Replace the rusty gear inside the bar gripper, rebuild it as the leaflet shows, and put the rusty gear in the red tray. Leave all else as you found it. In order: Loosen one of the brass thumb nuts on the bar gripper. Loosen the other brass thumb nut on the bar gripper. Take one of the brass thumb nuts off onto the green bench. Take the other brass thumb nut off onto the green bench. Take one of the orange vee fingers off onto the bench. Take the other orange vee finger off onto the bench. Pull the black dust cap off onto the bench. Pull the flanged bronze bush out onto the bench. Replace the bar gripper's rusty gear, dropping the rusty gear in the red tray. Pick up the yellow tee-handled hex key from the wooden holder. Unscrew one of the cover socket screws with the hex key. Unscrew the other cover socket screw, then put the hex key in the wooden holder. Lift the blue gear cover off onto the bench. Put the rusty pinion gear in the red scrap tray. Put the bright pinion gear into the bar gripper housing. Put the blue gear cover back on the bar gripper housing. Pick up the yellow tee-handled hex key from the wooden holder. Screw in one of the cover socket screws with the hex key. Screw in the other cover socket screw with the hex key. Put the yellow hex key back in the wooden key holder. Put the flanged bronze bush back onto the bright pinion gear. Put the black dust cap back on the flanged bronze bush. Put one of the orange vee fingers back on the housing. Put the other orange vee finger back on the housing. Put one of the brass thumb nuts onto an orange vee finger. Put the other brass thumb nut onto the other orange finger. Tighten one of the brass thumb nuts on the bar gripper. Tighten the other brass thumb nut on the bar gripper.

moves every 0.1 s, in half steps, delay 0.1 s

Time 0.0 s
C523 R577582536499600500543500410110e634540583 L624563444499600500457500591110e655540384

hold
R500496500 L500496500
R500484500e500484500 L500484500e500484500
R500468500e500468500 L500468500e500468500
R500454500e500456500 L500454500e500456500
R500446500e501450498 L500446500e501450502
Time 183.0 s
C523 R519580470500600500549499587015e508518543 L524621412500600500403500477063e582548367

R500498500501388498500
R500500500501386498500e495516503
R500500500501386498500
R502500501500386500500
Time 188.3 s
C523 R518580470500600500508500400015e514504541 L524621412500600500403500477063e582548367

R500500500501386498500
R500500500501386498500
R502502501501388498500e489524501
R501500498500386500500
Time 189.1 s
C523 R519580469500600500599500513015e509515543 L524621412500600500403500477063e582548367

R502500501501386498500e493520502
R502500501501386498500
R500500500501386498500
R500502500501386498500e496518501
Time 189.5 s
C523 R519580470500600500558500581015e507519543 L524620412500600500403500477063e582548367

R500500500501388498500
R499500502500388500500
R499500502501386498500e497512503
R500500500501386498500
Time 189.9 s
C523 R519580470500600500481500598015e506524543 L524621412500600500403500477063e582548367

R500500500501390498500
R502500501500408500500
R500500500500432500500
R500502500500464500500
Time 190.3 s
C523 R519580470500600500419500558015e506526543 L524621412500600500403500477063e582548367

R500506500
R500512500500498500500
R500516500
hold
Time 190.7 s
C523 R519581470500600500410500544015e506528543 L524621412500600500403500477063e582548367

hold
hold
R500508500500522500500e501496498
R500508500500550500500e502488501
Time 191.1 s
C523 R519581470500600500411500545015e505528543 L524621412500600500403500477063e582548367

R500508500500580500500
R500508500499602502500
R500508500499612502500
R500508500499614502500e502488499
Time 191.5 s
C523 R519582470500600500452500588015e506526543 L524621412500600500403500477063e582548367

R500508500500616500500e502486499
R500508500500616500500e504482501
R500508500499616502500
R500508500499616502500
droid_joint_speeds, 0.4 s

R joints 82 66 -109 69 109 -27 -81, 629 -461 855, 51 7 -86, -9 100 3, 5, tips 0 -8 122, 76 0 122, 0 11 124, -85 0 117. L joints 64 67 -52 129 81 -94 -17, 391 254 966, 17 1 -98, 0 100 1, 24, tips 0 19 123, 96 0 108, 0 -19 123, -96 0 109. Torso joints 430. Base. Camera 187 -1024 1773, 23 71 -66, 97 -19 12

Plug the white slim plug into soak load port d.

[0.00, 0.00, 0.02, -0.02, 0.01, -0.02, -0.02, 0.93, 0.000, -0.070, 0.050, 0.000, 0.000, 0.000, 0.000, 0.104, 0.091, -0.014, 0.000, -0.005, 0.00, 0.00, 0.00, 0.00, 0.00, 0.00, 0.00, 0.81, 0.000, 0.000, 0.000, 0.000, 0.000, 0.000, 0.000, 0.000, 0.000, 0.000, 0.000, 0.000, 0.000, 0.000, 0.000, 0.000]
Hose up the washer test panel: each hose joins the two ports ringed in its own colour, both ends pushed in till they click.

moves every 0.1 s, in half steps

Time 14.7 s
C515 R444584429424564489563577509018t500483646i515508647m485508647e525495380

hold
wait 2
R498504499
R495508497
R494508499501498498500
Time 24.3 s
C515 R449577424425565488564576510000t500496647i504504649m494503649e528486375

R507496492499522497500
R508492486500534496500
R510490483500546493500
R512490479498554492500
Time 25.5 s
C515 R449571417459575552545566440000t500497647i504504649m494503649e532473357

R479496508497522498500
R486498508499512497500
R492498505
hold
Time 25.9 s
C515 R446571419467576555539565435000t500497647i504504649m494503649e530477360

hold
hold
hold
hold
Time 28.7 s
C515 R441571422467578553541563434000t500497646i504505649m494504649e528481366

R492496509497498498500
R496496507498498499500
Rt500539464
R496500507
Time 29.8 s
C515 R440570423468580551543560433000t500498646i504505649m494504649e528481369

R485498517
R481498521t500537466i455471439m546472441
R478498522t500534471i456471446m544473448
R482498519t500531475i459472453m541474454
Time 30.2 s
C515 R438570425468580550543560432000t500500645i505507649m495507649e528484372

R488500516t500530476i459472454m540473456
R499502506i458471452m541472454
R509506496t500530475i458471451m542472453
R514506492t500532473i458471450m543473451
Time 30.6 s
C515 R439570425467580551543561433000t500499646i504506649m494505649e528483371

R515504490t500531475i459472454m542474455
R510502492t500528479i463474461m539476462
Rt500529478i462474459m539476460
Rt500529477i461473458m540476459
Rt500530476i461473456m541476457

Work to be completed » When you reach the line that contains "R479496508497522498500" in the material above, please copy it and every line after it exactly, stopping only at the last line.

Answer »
R479496508497522498500
R486498508499512497500
R492498505
hold
Time 25.9 s
C515 R446571419467576555539565435000t500497647i504504649m494503649e530477360

hold
hold
hold
hold
Time 28.7 s
C515 R441571422467578553541563434000t500497646i504505649m494504649e528481366

R492496509497498498500
R496496507498498499500
Rt500539464
R496500507
Time 29.8 s
C515 R440570423468580551543560433000t500498646i504505649m494504649e528481369

R485498517
R481498521t500537466i455471439m546472441
R478498522t500534471i456471446m544473448
R482498519t500531475i459472453m541474454
Time 30.2 s
C515 R438570425468580550543560432000t500500645i505507649m495507649e528484372

R488500516t500530476i459472454m540473456
R499502506i458471452m541472454
R509506496t500530475i458471451m542472453
R514506492t500532473i458471450m543473451
Time 30.6 s
C515 R439570425467580551543561433000t500499646i504506649m494505649e528483371

R515504490t500531475i459472454m542474455
R510502492t500528479i463474461m539476462
Rt500529478i462474459m539476460
Rt500529477i461473458m540476459
Rt500530476i461473456m541476457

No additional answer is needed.